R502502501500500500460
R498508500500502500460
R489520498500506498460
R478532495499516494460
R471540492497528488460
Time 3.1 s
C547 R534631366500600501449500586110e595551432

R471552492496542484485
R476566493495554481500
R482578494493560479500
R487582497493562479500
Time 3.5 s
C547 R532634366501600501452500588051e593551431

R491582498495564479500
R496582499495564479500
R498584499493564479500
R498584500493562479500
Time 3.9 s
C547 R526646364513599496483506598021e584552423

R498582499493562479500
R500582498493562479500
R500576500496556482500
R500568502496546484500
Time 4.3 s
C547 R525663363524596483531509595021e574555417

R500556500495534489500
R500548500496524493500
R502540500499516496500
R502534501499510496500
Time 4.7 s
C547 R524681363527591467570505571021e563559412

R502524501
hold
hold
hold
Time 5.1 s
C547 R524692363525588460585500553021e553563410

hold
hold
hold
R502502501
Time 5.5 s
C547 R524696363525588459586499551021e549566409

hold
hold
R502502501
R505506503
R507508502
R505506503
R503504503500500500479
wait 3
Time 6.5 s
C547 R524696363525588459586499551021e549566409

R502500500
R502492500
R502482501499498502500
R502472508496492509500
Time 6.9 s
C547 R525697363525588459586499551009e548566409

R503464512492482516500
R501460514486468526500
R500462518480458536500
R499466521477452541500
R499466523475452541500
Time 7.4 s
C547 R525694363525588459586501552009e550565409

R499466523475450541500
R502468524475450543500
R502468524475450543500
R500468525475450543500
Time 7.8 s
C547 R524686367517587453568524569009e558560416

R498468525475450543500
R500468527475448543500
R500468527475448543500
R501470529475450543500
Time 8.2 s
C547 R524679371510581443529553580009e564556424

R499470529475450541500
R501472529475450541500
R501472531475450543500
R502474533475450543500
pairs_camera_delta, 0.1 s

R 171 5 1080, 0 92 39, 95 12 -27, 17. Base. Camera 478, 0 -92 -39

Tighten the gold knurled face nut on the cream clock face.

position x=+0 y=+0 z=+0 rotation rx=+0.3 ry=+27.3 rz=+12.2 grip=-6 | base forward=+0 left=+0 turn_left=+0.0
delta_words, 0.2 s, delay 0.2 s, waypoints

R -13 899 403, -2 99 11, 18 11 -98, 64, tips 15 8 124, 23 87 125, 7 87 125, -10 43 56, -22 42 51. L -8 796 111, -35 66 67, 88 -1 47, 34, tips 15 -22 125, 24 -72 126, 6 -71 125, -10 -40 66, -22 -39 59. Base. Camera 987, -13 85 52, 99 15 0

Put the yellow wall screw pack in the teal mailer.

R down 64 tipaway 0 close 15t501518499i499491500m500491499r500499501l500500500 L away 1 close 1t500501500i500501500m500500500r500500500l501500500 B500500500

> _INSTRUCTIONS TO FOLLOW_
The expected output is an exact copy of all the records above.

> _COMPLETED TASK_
R502502501500500500460
R498508500500502500460
R489520498500506498460
R478532495499516494460
R471540492497528488460
Time 3.1 s
C547 R534631366500600501449500586110e595551432

R471552492496542484485
R476566493495554481500
R482578494493560479500
R487582497493562479500
Time 3.5 s
C547 R532634366501600501452500588051e593551431

R491582498495564479500
R496582499495564479500
R498584499493564479500
R498584500493562479500
Time 3.9 s
C547 R526646364513599496483506598021e584552423

R498582499493562479500
R500582498493562479500
R500576500496556482500
R500568502496546484500
Time 4.3 s
C547 R525663363524596483531509595021e574555417

R500556500495534489500
R500548500496524493500
R502540500499516496500
R502534501499510496500
Time 4.7 s
C547 R524681363527591467570505571021e563559412

R502524501
hold
hold
hold
Time 5.1 s
C547 R524692363525588460585500553021e553563410

hold
hold
hold
R502502501
Time 5.5 s
C547 R524696363525588459586499551021e549566409

hold
hold
R502502501
R505506503
R507508502
R505506503
R503504503500500500479
wait 3
Time 6.5 s
C547 R524696363525588459586499551021e549566409

R502500500
R502492500
R502482501499498502500
R502472508496492509500
Time 6.9 s
C547 R525697363525588459586499551009e548566409

R503464512492482516500
R501460514486468526500
R500462518480458536500
R499466521477452541500
R499466523475452541500
Time 7.4 s
C547 R525694363525588459586501552009e550565409

R499466523475450541500
R502468524475450543500
R502468524475450543500
R500468525475450543500
Time 7.8 s
C547 R524686367517587453568524569009e558560416

R498468525475450543500
R500468527475448543500
R500468527475448543500
R501470529475450543500
Time 8.2 s
C547 R524679371510581443529553580009e564556424

R499470529475450541500
R501472529475450541500
R501472531475450543500
R502474533475450543500
pairs_camera_delta, 0.1 s

R 171 5 1080, 0 92 39, 95 12 -27, 17. Base. Camera 478, 0 -92 -39

Tighten the gold knurled face nut on the cream clock face.

position x=+0 y=+0 z=+0 rotation rx=+0.3 ry=+27.3 rz=+12.2 grip=-6 | base forward=+0 left=+0 turn_left=+0.0
delta_words, 0.2 s, delay 0.2 s, waypoints

R -13 899 403, -2 99 11, 18 11 -98, 64, tips 15 8 124, 23 87 125, 7 87 125, -10 43 56, -22 42 51. L -8 796 111, -35 66 67, 88 -1 47, 34, tips 15 -22 125, 24 -72 126, 6 -71 125, -10 -40 66, -22 -39 59. Base. Camera 987, -13 85 52, 99 15 0

Put the yellow wall screw pack in the teal mailer.

R down 64 tipaway 0 close 15t501518499i499491500m500491499r500499501l500500500 L away 1 close 1t500501500i500501500m500500500r500500500l501500500 B500500500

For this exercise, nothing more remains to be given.